Indian politician (died 2020)

Haji Hussain Ansari (born c. 1947 and 1950 – 3 October 2020) was an Indian politician and a leader of the Jharkhand Mukti Morcha (JMM). He served as Minister of Minority Welfare and Registration Department in the Government of Jharkhand from 28 January 2020 until his death. Ansari was the first and only Muslim to become minister in the state of Jharkhand. He was elected to the Jharkhand Assembly on the JMM ticket four times from Madhupur Assembly constituency in 1995, 2000, 2009 and 2019 respectively. He also acted as the leader of the opposition in 2004.

==Life==
Ansari was born in the village of Pipra near Madhupur.

Ansari started his political career with the Indian National Congress in the 1980s. In the early 1990s he joined Jharkhand Mukti Morcha which was under the leadership of Shibu Soren. He contested the election for the Madhupur Assembly constituency in 1995 and won the election. Together with Soren Ansari he played an important role in the movement for statehood of Jharkhand. He was again elected MLA in 2000 for the Madhupur constituency. He was elected as leader of the opposition in 2004. He was elected once more in the 2009 Jharkhand Legislative Assembly election. During 2010 Ansari served as chairman of the Hajj committee of Jharkhand.

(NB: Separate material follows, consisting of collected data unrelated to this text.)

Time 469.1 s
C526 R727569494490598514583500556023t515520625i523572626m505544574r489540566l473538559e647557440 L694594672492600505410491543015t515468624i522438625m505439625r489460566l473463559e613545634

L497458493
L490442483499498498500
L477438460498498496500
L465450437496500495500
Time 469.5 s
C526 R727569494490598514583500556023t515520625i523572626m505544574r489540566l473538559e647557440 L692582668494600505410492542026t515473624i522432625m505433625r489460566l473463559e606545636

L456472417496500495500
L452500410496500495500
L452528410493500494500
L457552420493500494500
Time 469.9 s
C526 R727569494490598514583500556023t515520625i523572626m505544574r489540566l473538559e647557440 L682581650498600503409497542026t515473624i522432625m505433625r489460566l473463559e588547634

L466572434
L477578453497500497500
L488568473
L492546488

On 10 October 2010 he was named Minister for Minority Welfare in the Third Arjun Munda ministry. He thereby became the first Muslim minister in the government of Jharkhand. In August 2013 he was named Minister in the First Hemant Soren ministry. He was elected once more in the 2019 Jharkhand Legislative Assembly election. On 28 January 2020, he was appointed Minister of Minority Welfare and Registration in the Second Hemant Soren ministry.

==Personal life==
Ansari underwent open-heart surgery in 2018. After attending the March 2020 Tablighi Jamaat in Delhi Ansari and his son went into quarantine. He tested positive for COVID-19 during the COVID-19 pandemic in India in September 2020, and entered the Medanta hospital in Ranchi. He died there on 3 October 2020, aged 70 or 73, due to cardiac arrest, the day after testing negative for COVID-19. After his death the Chief Minister of Jharkhand, Hemant Soren, announced a two-day state mourning period.

After his death, his son, Hafizul Hassan, was appointed minister on 5 February 2021. He obtained the portfolio's of tourism, arts and culture, youth affairs and sports, and minorities.